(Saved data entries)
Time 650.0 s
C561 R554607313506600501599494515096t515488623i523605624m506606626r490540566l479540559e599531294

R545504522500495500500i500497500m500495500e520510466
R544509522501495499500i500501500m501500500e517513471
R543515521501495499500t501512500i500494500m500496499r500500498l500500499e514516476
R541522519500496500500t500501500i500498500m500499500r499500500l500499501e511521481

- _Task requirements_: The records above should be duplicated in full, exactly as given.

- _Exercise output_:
Time 650.0 s
C561 R554607313506600501599494515096t515488623i523605624m506606626r490540566l479540559e599531294

R545504522500495500500i500497500m500495500e520510466
R544509522501495499500i500501500m501500500e517513471
R543515521501495499500t501512500i500494500m500496499r500500498l500500499e514516476
R541522519500496500500t500501500i500498500m500499500r499500500l500499501e511521481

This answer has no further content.